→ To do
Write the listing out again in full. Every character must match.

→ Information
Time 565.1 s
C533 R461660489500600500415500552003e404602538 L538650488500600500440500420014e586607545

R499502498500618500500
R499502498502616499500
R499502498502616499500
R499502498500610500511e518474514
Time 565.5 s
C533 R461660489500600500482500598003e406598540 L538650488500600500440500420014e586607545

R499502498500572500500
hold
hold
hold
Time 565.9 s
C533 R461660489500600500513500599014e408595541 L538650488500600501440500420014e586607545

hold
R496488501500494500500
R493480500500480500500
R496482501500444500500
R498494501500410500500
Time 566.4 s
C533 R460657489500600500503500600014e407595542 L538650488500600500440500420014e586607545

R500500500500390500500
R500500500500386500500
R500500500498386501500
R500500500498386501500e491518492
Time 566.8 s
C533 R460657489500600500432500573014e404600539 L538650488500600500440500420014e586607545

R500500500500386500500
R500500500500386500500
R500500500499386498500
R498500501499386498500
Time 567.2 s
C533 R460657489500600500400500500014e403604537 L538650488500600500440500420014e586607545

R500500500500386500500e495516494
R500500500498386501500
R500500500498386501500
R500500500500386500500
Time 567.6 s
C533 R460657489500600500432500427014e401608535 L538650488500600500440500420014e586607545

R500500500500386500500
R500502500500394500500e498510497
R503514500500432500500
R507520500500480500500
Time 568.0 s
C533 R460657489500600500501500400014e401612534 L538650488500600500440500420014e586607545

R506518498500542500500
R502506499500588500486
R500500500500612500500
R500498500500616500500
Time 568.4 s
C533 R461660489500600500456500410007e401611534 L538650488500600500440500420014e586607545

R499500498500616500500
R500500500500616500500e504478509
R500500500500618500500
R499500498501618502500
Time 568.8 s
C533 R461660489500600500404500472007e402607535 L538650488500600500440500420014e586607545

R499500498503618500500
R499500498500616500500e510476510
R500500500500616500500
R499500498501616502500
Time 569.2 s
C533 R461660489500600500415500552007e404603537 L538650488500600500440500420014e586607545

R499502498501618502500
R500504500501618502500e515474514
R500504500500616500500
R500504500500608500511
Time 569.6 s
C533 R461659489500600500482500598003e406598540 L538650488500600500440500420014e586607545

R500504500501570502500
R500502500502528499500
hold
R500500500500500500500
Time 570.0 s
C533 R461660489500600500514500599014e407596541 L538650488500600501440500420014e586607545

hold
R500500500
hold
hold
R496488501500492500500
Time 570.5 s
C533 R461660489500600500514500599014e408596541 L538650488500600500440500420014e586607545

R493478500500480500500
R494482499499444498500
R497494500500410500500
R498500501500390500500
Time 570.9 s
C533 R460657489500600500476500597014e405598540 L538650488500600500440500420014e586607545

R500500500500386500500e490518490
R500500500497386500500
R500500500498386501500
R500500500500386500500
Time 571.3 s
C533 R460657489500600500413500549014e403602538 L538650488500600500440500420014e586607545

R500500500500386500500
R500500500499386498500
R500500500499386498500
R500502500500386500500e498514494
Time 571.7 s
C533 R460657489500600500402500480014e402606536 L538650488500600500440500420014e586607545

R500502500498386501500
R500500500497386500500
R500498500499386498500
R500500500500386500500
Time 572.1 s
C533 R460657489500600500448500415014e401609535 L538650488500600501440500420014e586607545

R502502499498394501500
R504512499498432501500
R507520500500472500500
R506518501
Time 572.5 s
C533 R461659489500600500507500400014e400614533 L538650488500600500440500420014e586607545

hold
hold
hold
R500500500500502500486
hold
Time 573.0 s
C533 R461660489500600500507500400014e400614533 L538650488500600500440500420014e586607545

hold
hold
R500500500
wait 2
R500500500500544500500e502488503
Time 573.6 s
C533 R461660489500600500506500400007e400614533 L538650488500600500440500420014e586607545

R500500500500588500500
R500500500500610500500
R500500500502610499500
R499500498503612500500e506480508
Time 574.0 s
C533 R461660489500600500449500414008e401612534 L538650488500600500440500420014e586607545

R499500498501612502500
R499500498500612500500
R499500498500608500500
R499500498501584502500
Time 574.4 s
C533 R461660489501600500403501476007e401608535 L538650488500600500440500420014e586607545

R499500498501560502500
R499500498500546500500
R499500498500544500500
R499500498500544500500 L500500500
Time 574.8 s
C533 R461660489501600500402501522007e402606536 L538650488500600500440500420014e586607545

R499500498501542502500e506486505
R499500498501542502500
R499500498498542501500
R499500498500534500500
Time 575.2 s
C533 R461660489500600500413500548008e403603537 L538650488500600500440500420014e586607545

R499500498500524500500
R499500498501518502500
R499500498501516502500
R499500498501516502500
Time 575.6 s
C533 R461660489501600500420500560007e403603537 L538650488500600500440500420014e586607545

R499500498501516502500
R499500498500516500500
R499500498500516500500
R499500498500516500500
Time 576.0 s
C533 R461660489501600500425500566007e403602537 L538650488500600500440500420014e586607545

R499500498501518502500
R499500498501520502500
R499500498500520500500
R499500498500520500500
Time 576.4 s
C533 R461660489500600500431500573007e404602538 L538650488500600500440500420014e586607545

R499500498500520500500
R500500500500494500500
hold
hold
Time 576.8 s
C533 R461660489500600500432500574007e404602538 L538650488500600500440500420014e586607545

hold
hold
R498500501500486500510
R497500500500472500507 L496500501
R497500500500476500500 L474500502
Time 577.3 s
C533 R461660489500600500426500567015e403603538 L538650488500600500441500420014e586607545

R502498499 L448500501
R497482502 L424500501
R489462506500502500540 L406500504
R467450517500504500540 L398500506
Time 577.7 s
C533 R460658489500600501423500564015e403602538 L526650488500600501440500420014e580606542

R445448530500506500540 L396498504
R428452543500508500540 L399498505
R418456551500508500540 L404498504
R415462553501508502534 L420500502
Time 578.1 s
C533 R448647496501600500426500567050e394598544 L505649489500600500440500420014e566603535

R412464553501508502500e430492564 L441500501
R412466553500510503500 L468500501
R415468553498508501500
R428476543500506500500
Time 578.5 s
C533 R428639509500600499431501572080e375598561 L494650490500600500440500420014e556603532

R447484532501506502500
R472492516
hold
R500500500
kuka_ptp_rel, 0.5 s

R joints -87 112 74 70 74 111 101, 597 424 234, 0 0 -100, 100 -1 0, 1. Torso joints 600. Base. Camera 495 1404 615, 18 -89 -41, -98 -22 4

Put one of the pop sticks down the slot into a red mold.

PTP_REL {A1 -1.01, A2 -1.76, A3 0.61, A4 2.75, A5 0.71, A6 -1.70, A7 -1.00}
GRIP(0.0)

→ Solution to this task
Time 565.1 s
C533 R461660489500600500415500552003e404602538 L538650488500600500440500420014e586607545

R499502498500618500500
R499502498502616499500
R499502498502616499500
R499502498500610500511e518474514
Time 565.5 s
C533 R461660489500600500482500598003e406598540 L538650488500600500440500420014e586607545

R499502498500572500500
hold
hold
hold
Time 565.9 s
C533 R461660489500600500513500599014e408595541 L538650488500600501440500420014e586607545

hold
R496488501500494500500
R493480500500480500500
R496482501500444500500
R498494501500410500500
Time 566.4 s
C533 R460657489500600500503500600014e407595542 L538650488500600500440500420014e586607545

R500500500500390500500
R500500500500386500500
R500500500498386501500
R500500500498386501500e491518492
Time 566.8 s
C533 R460657489500600500432500573014e404600539 L538650488500600500440500420014e586607545

R500500500500386500500
R500500500500386500500
R500500500499386498500
R498500501499386498500
Time 567.2 s
C533 R460657489500600500400500500014e403604537 L538650488500600500440500420014e586607545

R500500500500386500500e495516494
R500500500498386501500
R500500500498386501500
R500500500500386500500
Time 567.6 s
C533 R460657489500600500432500427014e401608535 L538650488500600500440500420014e586607545

R500500500500386500500
R500502500500394500500e498510497
R503514500500432500500
R507520500500480500500
Time 568.0 s
C533 R460657489500600500501500400014e401612534 L538650488500600500440500420014e586607545

R506518498500542500500
R502506499500588500486
R500500500500612500500
R500498500500616500500
Time 568.4 s
C533 R461660489500600500456500410007e401611534 L538650488500600500440500420014e586607545

R499500498500616500500
R500500500500616500500e504478509
R500500500500618500500
R499500498501618502500
Time 568.8 s
C533 R461660489500600500404500472007e402607535 L538650488500600500440500420014e586607545

R499500498503618500500
R499500498500616500500e510476510
R500500500500616500500
R499500498501616502500
Time 569.2 s
C533 R461660489500600500415500552007e404603537 L538650488500600500440500420014e586607545

R499502498501618502500
R500504500501618502500e515474514
R500504500500616500500
R500504500500608500511
Time 569.6 s
C533 R461659489500600500482500598003e406598540 L538650488500600500440500420014e586607545

R500504500501570502500
R500502500502528499500
hold
R500500500500500500500
Time 570.0 s
C533 R461660489500600500514500599014e407596541 L538650488500600501440500420014e586607545

hold
R500500500
hold
hold
R496488501500492500500
Time 570.5 s
C533 R461660489500600500514500599014e408596541 L538650488500600500440500420014e586607545

R493478500500480500500
R494482499499444498500
R497494500500410500500
R498500501500390500500
Time 570.9 s
C533 R460657489500600500476500597014e405598540 L538650488500600500440500420014e586607545

R500500500500386500500e490518490
R500500500497386500500
R500500500498386501500
R500500500500386500500
Time 571.3 s
C533 R460657489500600500413500549014e403602538 L538650488500600500440500420014e586607545

R500500500500386500500
R500500500499386498500
R500500500499386498500
R500502500500386500500e498514494
Time 571.7 s
C533 R460657489500600500402500480014e402606536 L538650488500600500440500420014e586607545

R500502500498386501500
R500500500497386500500
R500498500499386498500
R500500500500386500500
Time 572.1 s
C533 R460657489500600500448500415014e401609535 L538650488500600501440500420014e586607545

R502502499498394501500
R504512499498432501500
R507520500500472500500
R506518501
Time 572.5 s
C533 R461659489500600500507500400014e400614533 L538650488500600500440500420014e586607545

hold
hold
hold
R500500500500502500486
hold
Time 573.0 s
C533 R461660489500600500507500400014e400614533 L538650488500600500440500420014e586607545

hold
hold
R500500500
wait 2
R500500500500544500500e502488503
Time 573.6 s
C533 R461660489500600500506500400007e400614533 L538650488500600500440500420014e586607545

R500500500500588500500
R500500500500610500500
R500500500502610499500
R499500498503612500500e506480508
Time 574.0 s
C533 R461660489500600500449500414008e401612534 L538650488500600500440500420014e586607545

R499500498501612502500
R499500498500612500500
R499500498500608500500
R499500498501584502500
Time 574.4 s
C533 R461660489501600500403501476007e401608535 L538650488500600500440500420014e586607545

R499500498501560502500
R499500498500546500500
R499500498500544500500
R499500498500544500500 L500500500
Time 574.8 s
C533 R461660489501600500402501522007e402606536 L538650488500600500440500420014e586607545

R499500498501542502500e506486505
R499500498501542502500
R499500498498542501500
R499500498500534500500
Time 575.2 s
C533 R461660489500600500413500548008e403603537 L538650488500600500440500420014e586607545

R499500498500524500500
R499500498501518502500
R499500498501516502500
R499500498501516502500
Time 575.6 s
C533 R461660489501600500420500560007e403603537 L538650488500600500440500420014e586607545

R499500498501516502500
R499500498500516500500
R499500498500516500500
R499500498500516500500
Time 576.0 s
C533 R461660489501600500425500566007e403602537 L538650488500600500440500420014e586607545

R499500498501518502500
R499500498501520502500
R499500498500520500500
R499500498500520500500
Time 576.4 s
C533 R461660489500600500431500573007e404602538 L538650488500600500440500420014e586607545

R499500498500520500500
R500500500500494500500
hold
hold
Time 576.8 s
C533 R461660489500600500432500574007e404602538 L538650488500600500440500420014e586607545

hold
hold
R498500501500486500510
R497500500500472500507 L496500501
R497500500500476500500 L474500502
Time 577.3 s
C533 R461660489500600500426500567015e403603538 L538650488500600500441500420014e586607545

R502498499 L448500501
R497482502 L424500501
R489462506500502500540 L406500504
R467450517500504500540 L398500506
Time 577.7 s
C533 R460658489500600501423500564015e403602538 L526650488500600501440500420014e580606542

R445448530500506500540 L396498504
R428452543500508500540 L399498505
R418456551500508500540 L404498504
R415462553501508502534 L420500502
Time 578.1 s
C533 R448647496501600500426500567050e394598544 L505649489500600500440500420014e566603535

R412464553501508502500e430492564 L441500501
R412466553500510503500 L468500501
R415468553498508501500
R428476543500506500500
Time 578.5 s
C533 R428639509500600499431501572080e375598561 L494650490500600500440500420014e556603532

R447484532501506502500
R472492516
hold
R500500500
kuka_ptp_rel, 0.5 s

R joints -87 112 74 70 74 111 101, 597 424 234, 0 0 -100, 100 -1 0, 1. Torso joints 600. Base. Camera 495 1404 615, 18 -89 -41, -98 -22 4

Put one of the pop sticks down the slot into a red mold.

PTP_REL {A1 -1.01, A2 -1.76, A3 0.61, A4 2.75, A5 0.71, A6 -1.70, A7 -1.00}
GRIP(0.0)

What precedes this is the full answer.